How big are time dilation effects? Note the shape of the curve above: γ only starts to become large at speeds close to c. At 0.99*c, γ is 7. But in many modern devices, electrons are accelerated to higher speeds than this. In a typical electron accelerator used to treat cancers, the electrons have an energy of 20 MeV (see Module 5 ). The speed of such electrons is 0.9997*c and γ is 40.

Now of course an electron cannot go much faster than this, but it can have a lot more energy. In the Large Electron-Positron collider in Europe's nuclear research lab CERN, electrons (and positrons, or anti-electrons) were accelerated to energies of 100 GeV. For such particles, v = 0.999 999 999 95*c and γ is 200,000. Yes, time is slowed down by that factor. And the momentum is increased by that factor too: something that is rather important in the design of the collider because these electrons must be turned to go in a circle.

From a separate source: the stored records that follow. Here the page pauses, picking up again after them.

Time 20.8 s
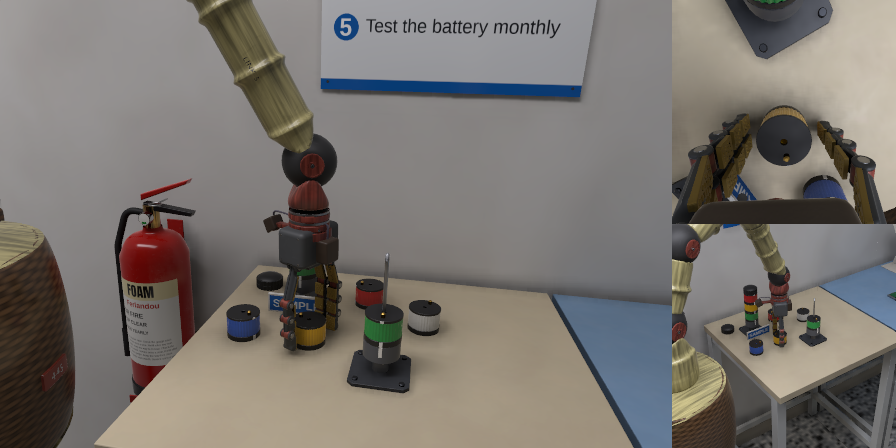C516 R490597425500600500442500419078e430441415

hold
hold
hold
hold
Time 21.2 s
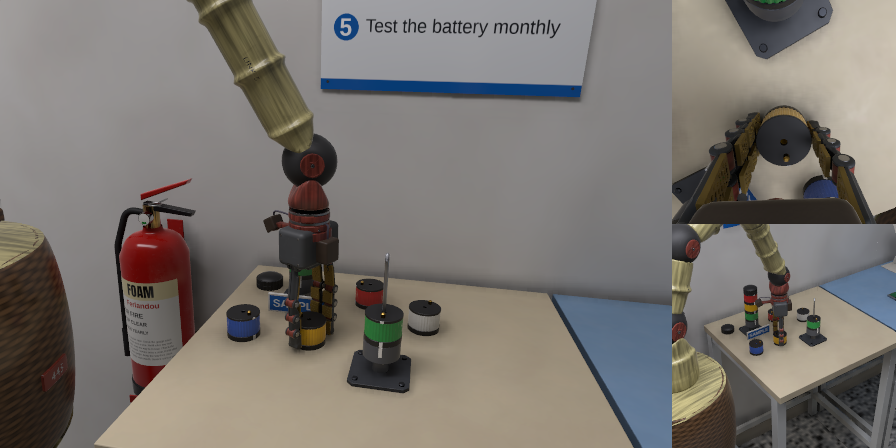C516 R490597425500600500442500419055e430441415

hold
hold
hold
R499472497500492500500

Nature can produce even larger particle energies. Some particles striking the Earth's upper atmosphere have energies that exceed 2*10 20  eV. If such particles are protons (with mass of about 1 GeV), their speeds would be 0.999 999 999 999 999 999 999 995 c. For them, γ is 10 11 . Now the age of the universe is about 13 billion years for us, but for such particles, the age of the universe would be about (13 billion  years/10 11 ), ie about a month. Such a particle could cross the visible universe in a matter of months (their time).

From special relativity to general relativity

Simultaneity.

In the next animation, Jasper has set up an apparatus to make simultaneous 'events'. A little while after he presses the switch, sparks jump at the two gaps, and two pulses of light travel towards him. (Note that the sparks are not simultaneous with the switch: the electric field in the circuit cannot travel faster than light.) The spark gaps are equidistant from Jasper, the light pulses arrive simultaneously, so he concludes that the two events (the two spark emissions) occurred simultaneously. As we'll see later, relative simultaneity can only be noticeable for events that are well separated in space, but close in time. For this reason, we asked Jasper to set up the spark gaps a long way apart, and so as to observe the small time effect, we've slowed everything down in this animation, compared to the previous ones, just for clarity.

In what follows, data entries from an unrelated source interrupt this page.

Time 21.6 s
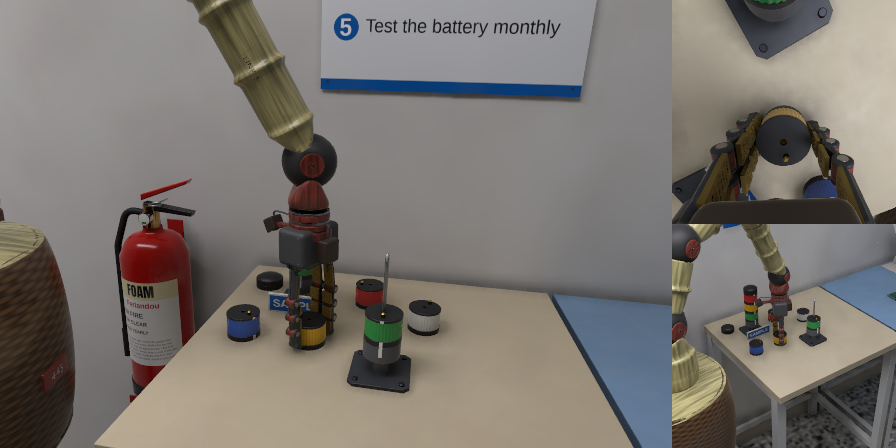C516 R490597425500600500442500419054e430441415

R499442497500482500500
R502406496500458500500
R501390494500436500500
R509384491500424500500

Zoe also receives the two pulses of light, which she observes to come towards her at the same* speed c . Jasper has timed the pushing of the switch so that the two pulses, Zoe and Jasper all meet at the centre of the verandah at the same time*. But Zoe sees the light pulses emitted from Jasper's moving verandah, and in her frame of reference the two events (the two flashes of light) are not equidistant. For the two pulses to arrive simultaneously, Zoe deduces that the right hand pulse (emitted from the approaching spark gap) must have been emitted before the emission of the left hand pulse (the receding one), because of their relative motion.

Another non-intuitive result: events that are simultaneous to one observer need not be simulatenous to another . Indeed, the time order may be reversed: a traveller going from right to left with respect to Jasper would, by symmetry, observe the left hand pulse to be emitted first. (A question for you to puzzle on: look at when the switch near Jasper closes and work out why the sparks occur simultaneously for Jasper but not for Zoe. Answer below.)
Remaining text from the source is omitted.